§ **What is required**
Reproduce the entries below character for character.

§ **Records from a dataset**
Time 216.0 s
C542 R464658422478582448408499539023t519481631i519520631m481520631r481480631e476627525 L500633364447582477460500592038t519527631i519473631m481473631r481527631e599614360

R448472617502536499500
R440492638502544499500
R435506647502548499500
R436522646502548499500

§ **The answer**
Time 216.0 s
C542 R464658422478582448408499539023t519481631i519520631m481520631r481480631e476627525 L500633364447582477460500592038t519527631i519473631m481473631r481527631e599614360

R448472617502536499500
R440492638502544499500
R435506647502548499500
R436522646502548499500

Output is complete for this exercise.